Ante este hecho, el Dr. Fernández, actual director del Centro-Museo de la Justicia, presenta un informe que transcrito dice:

“En fecha 14 de septiembre de 1992, a las 8:10 horas, ante el juzgado de Primera Instancia Criminal del Tercer Turno, ha sido presentada una solicitud de hábeas data por el Dr. Martín Almada, bajo patrocinio de los abogados Pedro Darío Portillo y Rodolfo Aseretto; la misma fue recepcionada por el Actuario Julio Vasconsellos. El 22 de diciembre del mismo año, en el marco de dicho juicio, se realiza el allanamiento por orden judicial de una dependencia policial identificada como Dpto. de Producciones de la Policía.
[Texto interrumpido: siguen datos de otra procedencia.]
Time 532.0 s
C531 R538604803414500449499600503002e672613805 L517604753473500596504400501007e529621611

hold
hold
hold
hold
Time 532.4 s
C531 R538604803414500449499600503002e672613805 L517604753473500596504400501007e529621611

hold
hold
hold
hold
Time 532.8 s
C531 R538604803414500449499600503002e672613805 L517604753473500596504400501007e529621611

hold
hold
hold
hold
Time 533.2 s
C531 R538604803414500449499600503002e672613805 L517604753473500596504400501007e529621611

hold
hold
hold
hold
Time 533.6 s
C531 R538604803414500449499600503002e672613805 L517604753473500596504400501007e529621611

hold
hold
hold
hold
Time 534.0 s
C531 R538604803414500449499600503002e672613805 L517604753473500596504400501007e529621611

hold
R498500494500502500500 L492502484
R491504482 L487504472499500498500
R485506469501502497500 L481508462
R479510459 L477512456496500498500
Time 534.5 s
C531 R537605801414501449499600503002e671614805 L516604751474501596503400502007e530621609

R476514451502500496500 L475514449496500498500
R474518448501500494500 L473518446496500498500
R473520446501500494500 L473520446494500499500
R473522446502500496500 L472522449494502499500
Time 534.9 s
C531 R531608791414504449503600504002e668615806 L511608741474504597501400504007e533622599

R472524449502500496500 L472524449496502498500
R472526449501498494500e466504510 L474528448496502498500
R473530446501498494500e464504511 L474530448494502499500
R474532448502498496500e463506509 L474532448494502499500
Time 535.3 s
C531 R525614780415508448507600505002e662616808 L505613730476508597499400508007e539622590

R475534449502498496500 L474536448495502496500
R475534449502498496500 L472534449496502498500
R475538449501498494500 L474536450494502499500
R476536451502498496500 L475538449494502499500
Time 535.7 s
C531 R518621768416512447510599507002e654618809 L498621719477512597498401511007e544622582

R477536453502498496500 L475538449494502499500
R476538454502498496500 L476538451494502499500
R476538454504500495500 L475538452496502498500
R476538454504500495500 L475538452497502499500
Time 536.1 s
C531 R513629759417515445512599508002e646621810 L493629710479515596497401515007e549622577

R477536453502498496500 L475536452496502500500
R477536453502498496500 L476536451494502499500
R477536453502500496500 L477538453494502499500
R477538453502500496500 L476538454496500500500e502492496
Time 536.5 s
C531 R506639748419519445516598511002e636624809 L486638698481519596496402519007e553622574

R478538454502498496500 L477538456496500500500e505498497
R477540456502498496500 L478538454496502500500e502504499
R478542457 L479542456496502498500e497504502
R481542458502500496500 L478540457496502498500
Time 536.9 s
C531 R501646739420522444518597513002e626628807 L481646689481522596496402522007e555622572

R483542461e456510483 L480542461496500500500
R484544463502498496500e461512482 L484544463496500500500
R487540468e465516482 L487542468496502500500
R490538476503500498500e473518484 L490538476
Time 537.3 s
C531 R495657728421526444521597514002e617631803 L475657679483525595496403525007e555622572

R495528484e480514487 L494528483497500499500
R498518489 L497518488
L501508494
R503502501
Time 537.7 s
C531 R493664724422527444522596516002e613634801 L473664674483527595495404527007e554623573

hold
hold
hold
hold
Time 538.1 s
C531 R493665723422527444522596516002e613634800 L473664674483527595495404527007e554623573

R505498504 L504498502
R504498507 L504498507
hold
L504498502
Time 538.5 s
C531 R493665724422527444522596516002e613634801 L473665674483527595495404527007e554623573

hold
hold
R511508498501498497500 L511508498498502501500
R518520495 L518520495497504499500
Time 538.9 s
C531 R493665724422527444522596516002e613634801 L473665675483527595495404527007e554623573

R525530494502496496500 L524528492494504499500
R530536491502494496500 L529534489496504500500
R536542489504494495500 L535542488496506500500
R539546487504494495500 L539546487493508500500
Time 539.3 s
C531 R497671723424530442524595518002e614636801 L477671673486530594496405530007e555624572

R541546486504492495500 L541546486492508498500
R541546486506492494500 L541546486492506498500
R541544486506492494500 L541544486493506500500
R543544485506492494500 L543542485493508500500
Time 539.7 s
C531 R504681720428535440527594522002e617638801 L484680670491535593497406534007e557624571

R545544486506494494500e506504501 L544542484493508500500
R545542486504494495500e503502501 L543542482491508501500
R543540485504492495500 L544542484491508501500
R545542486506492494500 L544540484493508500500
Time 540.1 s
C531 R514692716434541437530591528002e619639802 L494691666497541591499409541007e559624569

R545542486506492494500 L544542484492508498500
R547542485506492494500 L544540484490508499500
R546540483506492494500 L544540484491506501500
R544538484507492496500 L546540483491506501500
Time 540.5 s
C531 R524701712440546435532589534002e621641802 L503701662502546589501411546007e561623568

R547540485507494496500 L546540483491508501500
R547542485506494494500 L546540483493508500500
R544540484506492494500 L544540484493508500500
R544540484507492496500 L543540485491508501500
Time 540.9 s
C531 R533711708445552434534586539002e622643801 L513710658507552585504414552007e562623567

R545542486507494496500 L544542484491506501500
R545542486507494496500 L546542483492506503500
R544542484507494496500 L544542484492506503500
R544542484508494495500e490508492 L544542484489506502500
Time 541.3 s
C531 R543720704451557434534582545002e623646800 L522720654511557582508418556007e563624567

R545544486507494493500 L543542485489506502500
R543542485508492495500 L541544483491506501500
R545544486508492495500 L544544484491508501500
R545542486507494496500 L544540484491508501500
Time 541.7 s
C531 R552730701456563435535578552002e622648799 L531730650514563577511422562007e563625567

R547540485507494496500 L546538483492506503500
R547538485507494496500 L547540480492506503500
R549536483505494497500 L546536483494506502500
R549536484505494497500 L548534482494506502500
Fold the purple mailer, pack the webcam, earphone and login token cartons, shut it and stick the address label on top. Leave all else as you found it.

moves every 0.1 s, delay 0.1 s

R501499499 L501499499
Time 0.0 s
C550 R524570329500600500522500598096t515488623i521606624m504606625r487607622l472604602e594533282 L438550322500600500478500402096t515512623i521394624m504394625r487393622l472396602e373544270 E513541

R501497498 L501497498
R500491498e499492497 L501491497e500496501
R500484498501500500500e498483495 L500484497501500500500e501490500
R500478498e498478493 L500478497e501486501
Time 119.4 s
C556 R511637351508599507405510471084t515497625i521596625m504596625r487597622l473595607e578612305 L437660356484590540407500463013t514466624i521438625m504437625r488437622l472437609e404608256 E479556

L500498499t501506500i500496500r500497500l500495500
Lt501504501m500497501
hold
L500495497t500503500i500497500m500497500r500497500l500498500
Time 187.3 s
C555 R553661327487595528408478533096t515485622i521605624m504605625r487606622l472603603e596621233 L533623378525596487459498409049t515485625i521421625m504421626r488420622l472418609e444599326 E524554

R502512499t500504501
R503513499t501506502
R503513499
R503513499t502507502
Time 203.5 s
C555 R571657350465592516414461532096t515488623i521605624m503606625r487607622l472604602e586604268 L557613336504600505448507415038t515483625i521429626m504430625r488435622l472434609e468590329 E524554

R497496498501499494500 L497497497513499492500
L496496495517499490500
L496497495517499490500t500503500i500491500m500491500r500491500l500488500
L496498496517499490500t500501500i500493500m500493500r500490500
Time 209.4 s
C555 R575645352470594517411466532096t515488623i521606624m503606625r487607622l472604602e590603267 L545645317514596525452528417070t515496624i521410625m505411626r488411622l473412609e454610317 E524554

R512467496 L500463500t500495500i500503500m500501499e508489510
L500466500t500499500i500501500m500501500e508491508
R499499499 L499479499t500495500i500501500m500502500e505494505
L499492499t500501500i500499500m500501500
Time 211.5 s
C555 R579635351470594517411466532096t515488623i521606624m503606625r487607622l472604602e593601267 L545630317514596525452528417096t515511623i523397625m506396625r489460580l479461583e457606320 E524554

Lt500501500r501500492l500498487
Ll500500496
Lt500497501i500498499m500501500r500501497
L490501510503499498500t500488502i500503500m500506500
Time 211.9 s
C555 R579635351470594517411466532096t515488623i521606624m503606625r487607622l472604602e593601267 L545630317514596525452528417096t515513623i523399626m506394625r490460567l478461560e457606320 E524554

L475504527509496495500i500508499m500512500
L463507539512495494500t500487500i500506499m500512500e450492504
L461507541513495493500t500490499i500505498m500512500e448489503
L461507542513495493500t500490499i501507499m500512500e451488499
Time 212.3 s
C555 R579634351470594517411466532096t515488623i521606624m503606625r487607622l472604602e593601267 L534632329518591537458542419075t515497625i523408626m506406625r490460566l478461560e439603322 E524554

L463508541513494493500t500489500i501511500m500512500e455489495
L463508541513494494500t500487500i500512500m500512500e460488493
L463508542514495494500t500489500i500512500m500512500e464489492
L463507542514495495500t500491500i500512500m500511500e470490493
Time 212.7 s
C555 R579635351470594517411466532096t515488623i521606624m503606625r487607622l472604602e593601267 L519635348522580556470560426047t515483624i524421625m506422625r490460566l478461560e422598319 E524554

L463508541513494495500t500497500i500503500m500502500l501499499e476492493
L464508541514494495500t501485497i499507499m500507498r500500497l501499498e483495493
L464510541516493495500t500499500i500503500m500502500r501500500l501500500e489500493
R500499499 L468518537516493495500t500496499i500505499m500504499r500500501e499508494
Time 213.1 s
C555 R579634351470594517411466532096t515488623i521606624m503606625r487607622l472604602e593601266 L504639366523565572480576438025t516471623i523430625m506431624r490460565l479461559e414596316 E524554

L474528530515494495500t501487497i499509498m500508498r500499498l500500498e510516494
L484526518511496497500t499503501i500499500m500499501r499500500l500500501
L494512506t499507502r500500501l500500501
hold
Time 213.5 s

El peticionante de hábeas data, el juez José Agustín Fernández, y su actuario judicial, Julio César Vasconsellos, se constituyeron en el lugar con la presencia testimonial de numerosos periodistas de los medios de comunicación orales, escritos y televisivos. Ante la resistencia policial, se forzó la entrada, invocando expresamente “Yo estoy envestido de la autoridad que me otorga la Constitución y la Ley y le ordeno que me abra el lugar”.

Ante la magnitud y el volumen de la documentación hallada, el juez Fernández requirió la presencia del juez de turno, Dr. Luis María Benítez Riera, titular del Juzgado de Primera Instancia en lo Criminal del 2º Turno, quien acudió al lugar del hallazgo a efectos de coadyuvar en la tarea encabezada por el juez Fernández. Luego de una revisión superficial de los documentos, se ordenó el traslado de los mismos al Palacio de Justicia, y así, luego de diez horas de ardua e intensa labor, se llevaron al despacho del juez Fernández, donde se inició la clasificación primaria de los mismos.

Cabe destacar que el planteamiento efectuado por el Dr. Almada se constituyó, sin lugar a dudas, en la primera acción de reclamo a la justicia utilizando la figura constitucional del hábeas data en la historia paraguaya.